Kosaki Motohito noted that "numactl --interleave=all ..." failed in the
presence of memoryless nodes. This patch attempts to fix that problem.

Some background:

numactl --interleave=all calls set_mempolicy(2) with a fully
populated [out to MAXNUMNODES] nodemask. set_mempolicy()
[in do_set_mempolicy()] calls contextualize_policy() which
requires that the nodemask be a subset of the current task's
mems_allowed; else EINVAL will be returned.

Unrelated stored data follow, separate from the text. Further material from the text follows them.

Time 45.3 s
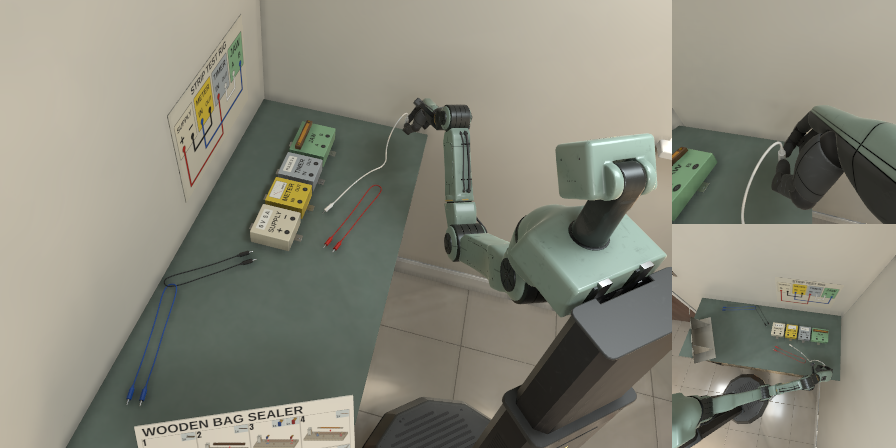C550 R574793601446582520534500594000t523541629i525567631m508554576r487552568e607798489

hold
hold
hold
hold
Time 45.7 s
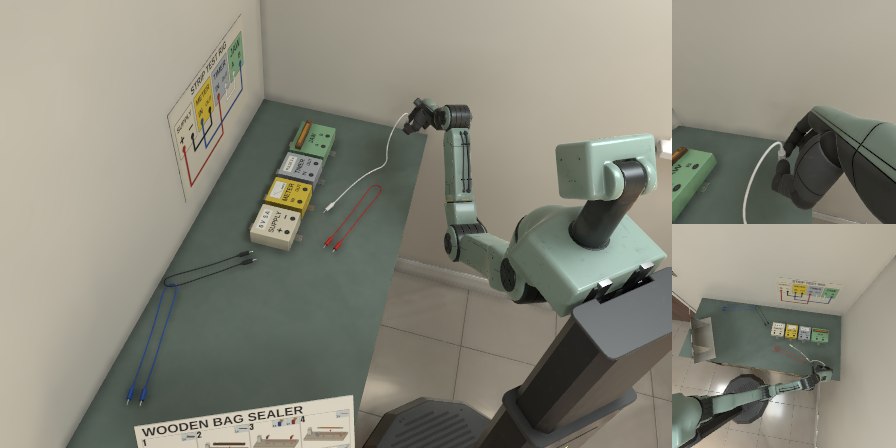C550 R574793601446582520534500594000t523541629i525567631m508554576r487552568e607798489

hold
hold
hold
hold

A task's
mems_allowed will always be a subset of node_states[N_HIGH_MEMORY]--
i.e., nodes with memory. So, a fully populated nodemask will
be declared invalid if it includes memoryless nodes.

NOTE: the same thing will occur when running in a cpuset
with restricted mem_allowed--for the same reason:
node mask contains dis-allowed nodes.

mbind(2), on the other hand, just masks off any nodes in the
nodemask that are not included in the caller's mems_allowed.

In each case [mbind() and set_mempolicy()], mpol_check_policy()
will complain [again, resulting in EINVAL] if the nodemask contains
any memoryless nodes. This is somewhat redundant as mpol_new()
will remove memoryless nodes for interleave policy, as will
bind_zonelist()--called by mpol_new() for BIND policy.

Pr...

To: KOSAKI Motohiro <kosaki.motohiro@...>
Cc: Lee Schermerhorn <Lee.Schermerhorn@...>, Andrew Morton <akpm@...>, Linus Torvalds <torvalds@...>, Greg KH <greg@...>, <linux-kernel@...>, Christoph Lameter <clameter@...>, Paul Jackson <pj@...>, Mel Gorman <mel@...>, linux-mm <linux-mm@...>, Eric Whitney <eric.whitney@...>
Date: Tuesday, February 12, 2008 - 1:06 am

Linus has already merged this patch into his tree, but next time you
pass along a contribution to a maintainer the first line should read:

From: Lee Schermerhorn <Lee.Schermerhorn@hp.com>

so the person who actually wrote the patch is listed as the author in the
git commit.
--

To: KOSAKI Motohiro <kosaki.motohiro@...>
Cc: Lee Schermerhorn <Lee.Schermerhorn@...>, Linus Torvalds <torvalds@...>, Greg KH <greg@...>, <linux-kernel@...>, Christoph Lameter <clameter@...>, Paul Jackson <pj@...>, David Rientjes <rientjes@...>, Mel Gorman <mel@...>, linux-mm <linux-mm@...>, Eric Whitney <eric.whitney@...>
Date: Tuesday, February 12, 2008 - 1:07 am

As it's now post -rc1 and not a 100% obvious thing, I tend to hang onto
such patches for a week or so before sending up to Linus

Should this be backported to 2.6.24.x? If so, the reasons for such a
relatively stern step should be spelled out in the changelog for the
-stable maintiners to evaluate.

Thanks.
--

To: Andrew Morton <akpm@...>
Cc: <kosaki.motohiro@...>, Lee Schermerhorn <Lee.Schermerhorn@...>, Linus Torvalds <torvalds@...>, Greg KH <greg@...>, <linux-kernel@...>, Christoph Lameter <clameter@...>, Paul Jackson <pj@...>, David Rientjes <rientjes@...>, Mel Gorman <mel@...>, linux-mm <linux-mm@...>, Eric Whitney <eric.whitney@...>
Date: Tuesday, February 12, 2008 - 9:18 am

Oh,
you think below reason is not enough, really?

1. it is regression.
2. it is very easy reprodusable on memoryless node machine.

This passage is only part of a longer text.